Selain mendaftarkan merek yang memiliki persamaan pada pokoknya, tergugat I juga diyakini telah mengambil beberapa karyawan penggugat untuk bekerja di perusahaan tergugat I. Hal ini ditegaskan oleh Wilsye sehingga penggugat merasa kecewa dan mengajukan gugatan merek terhadap tergugat I ini untuk mencari kepastian hukum.
Sejak tahun 2012, penggugat telah mengirimkan surat kepada tergugat I untuk mempertanyakan penggunaan merek AutoBlackThrough namun tidak mendapatkan respons sama sekali. Selain menggugat PT Djarum sebagai tergugat I, penggugat juga Direktorat Merek KemenkumHAM sebagai tergugat II. Selain itu, ungkap Wilsye gugatan merek ini merupakan kedua kalinya yang diajukan penggugat.
Sebelumnya, gugatan serupa pada tahun 2013 diputuskan tidak dapat diterima oleh majelis hakim PN Jakpus dengan alasan tidak melampirkan bukti biaya pendaftaran merek di Direktorat Merek.
Kuasa hukum tergugat I, Musa Sinambela menolak untuk memberi keterangan ketika dikonfirmasi mengenai adanya gugatan merek ini kepada kliennya. Ia berdalih sidang yang baru memasuki tahap pengajuan surat kuasa dari masing-masing pihak sehingga belum dapat memberi komentar.
“Kami belum dapat memberi komentar, ini kan sidangnya baru mengajukan surat kuasa dari masing-masing pihak dan kami juga belum menyiapkan jawaban terhadap gugatan mereka. Jadi nanti diikuti saja jalannya persidangan,” jelas Musa kepada KONTAN.

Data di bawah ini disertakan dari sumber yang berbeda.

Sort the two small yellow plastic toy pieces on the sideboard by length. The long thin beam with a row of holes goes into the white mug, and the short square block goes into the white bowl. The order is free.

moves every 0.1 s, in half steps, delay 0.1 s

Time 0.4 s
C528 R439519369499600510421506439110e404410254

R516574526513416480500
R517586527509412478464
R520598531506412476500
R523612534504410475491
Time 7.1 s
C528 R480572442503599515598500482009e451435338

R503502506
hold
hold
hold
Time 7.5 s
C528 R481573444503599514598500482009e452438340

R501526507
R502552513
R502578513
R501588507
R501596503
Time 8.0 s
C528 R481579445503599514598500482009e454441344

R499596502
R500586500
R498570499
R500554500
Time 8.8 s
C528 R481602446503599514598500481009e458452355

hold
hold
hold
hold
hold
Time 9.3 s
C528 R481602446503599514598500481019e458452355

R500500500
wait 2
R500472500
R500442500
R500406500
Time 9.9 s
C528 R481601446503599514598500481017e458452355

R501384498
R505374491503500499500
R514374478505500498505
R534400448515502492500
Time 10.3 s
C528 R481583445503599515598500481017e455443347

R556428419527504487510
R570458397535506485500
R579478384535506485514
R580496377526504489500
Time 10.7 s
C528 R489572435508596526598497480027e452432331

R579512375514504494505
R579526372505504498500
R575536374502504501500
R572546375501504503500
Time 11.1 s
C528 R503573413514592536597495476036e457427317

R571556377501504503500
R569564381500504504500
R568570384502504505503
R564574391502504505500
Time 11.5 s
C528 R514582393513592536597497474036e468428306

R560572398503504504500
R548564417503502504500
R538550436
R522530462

Perkara dengan nomor 2/HKI/Merek/2015/PN.JKT.PST ini telah didaftarkan di Pengadilan Niaga Jakarta Pusat oleh penggugat sejak 20 Januari 2015. Saat ini jalannya persidangan telah memasuki tahap jawaban dari para tergugat yang akan diselanggarakan pada Rabu, 18 Februari 2015.